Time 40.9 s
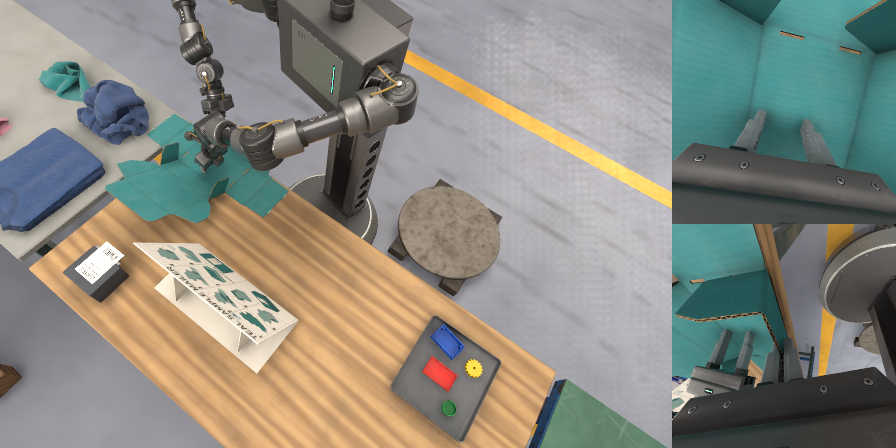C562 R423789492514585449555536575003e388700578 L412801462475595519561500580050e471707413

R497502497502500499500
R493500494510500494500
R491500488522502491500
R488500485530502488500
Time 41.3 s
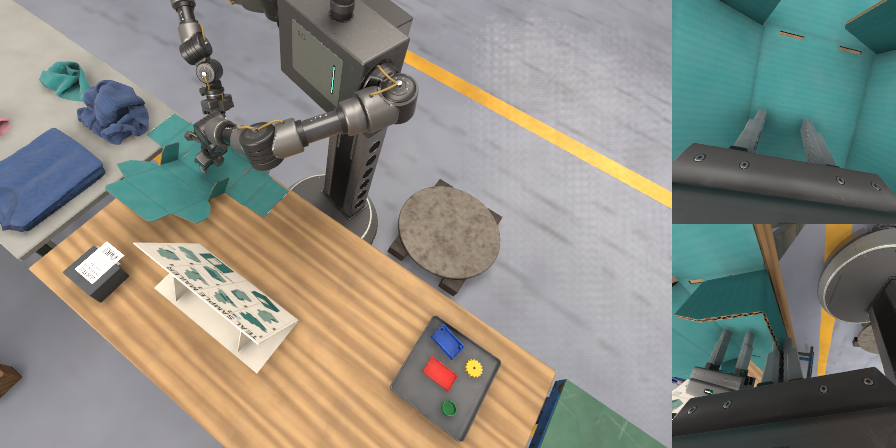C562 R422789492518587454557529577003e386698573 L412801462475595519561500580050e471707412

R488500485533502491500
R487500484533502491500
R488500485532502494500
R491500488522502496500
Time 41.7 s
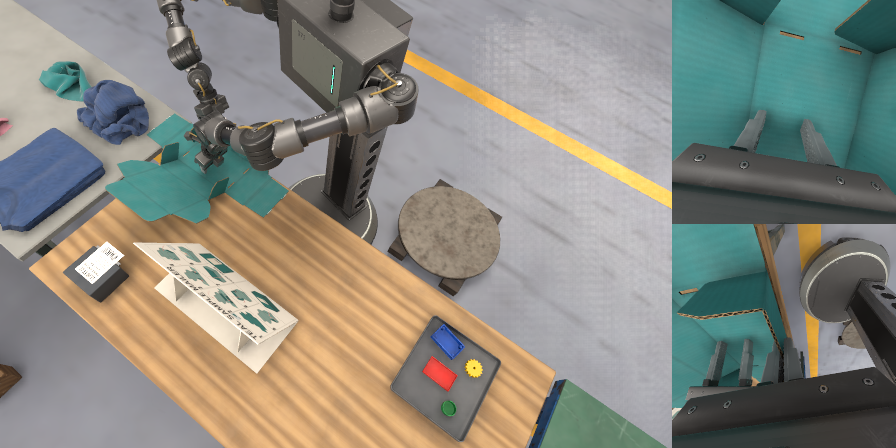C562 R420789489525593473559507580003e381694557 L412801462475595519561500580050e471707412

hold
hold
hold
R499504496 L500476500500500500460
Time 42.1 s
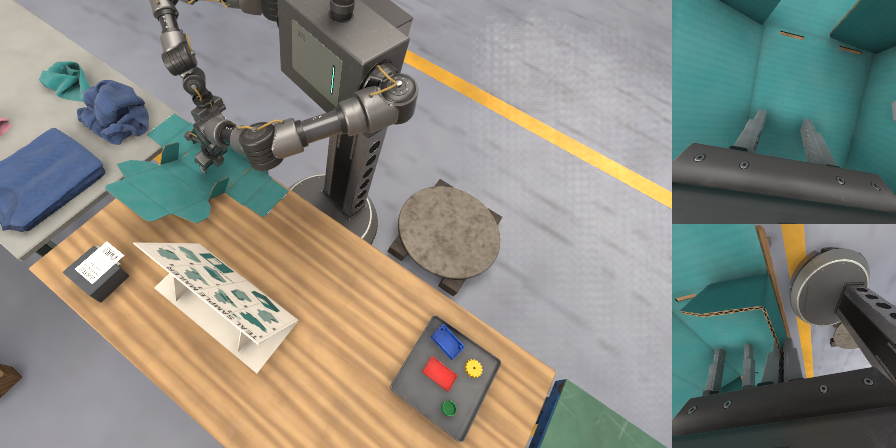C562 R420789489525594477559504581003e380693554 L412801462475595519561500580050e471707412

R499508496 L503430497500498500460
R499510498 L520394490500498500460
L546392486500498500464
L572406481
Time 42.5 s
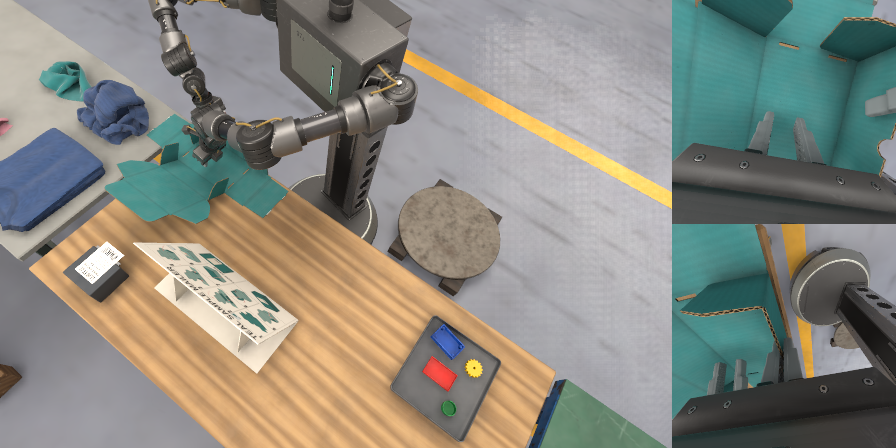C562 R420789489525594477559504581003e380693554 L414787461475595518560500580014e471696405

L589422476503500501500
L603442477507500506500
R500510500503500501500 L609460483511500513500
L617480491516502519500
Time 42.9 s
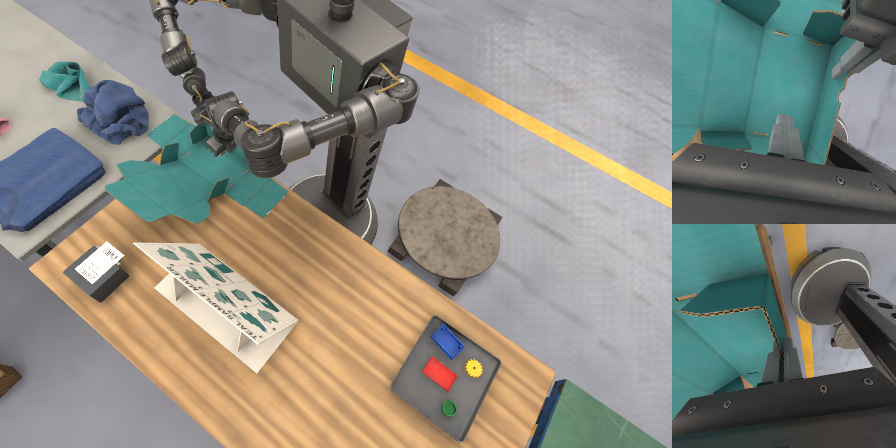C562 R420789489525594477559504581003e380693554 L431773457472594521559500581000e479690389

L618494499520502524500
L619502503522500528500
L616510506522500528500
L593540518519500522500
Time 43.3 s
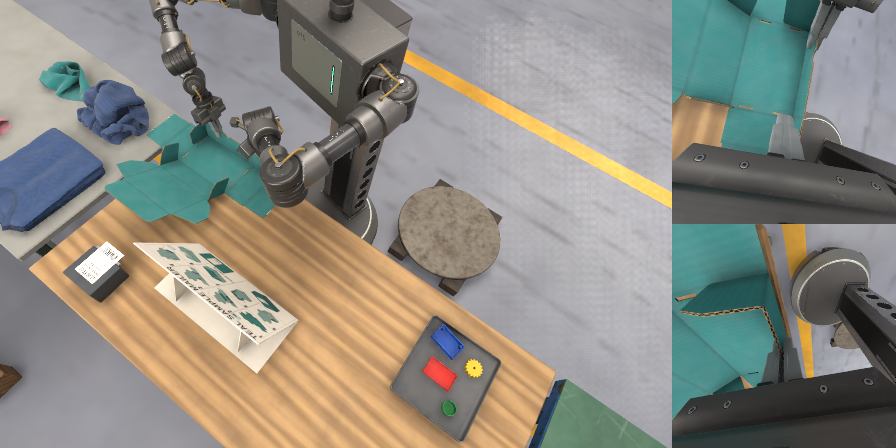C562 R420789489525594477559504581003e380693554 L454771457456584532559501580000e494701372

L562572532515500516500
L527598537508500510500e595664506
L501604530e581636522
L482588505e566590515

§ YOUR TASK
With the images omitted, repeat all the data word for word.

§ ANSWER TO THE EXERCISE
Time 40.9 s
C562 R423789492514585449555536575003e388700578 L412801462475595519561500580050e471707413

R497502497502500499500
R493500494510500494500
R491500488522502491500
R488500485530502488500
Time 41.3 s
C562 R422789492518587454557529577003e386698573 L412801462475595519561500580050e471707412

R488500485533502491500
R487500484533502491500
R488500485532502494500
R491500488522502496500
Time 41.7 s
C562 R420789489525593473559507580003e381694557 L412801462475595519561500580050e471707412

hold
hold
hold
R499504496 L500476500500500500460
Time 42.1 s
C562 R420789489525594477559504581003e380693554 L412801462475595519561500580050e471707412

R499508496 L503430497500498500460
R499510498 L520394490500498500460
L546392486500498500464
L572406481
Time 42.5 s
C562 R420789489525594477559504581003e380693554 L414787461475595518560500580014e471696405

L589422476503500501500
L603442477507500506500
R500510500503500501500 L609460483511500513500
L617480491516502519500
Time 42.9 s
C562 R420789489525594477559504581003e380693554 L431773457472594521559500581000e479690389

L618494499520502524500
L619502503522500528500
L616510506522500528500
L593540518519500522500
Time 43.3 s
C562 R420789489525594477559504581003e380693554 L454771457456584532559501580000e494701372

L562572532515500516500
L527598537508500510500e595664506
L501604530e581636522
L482588505e566590515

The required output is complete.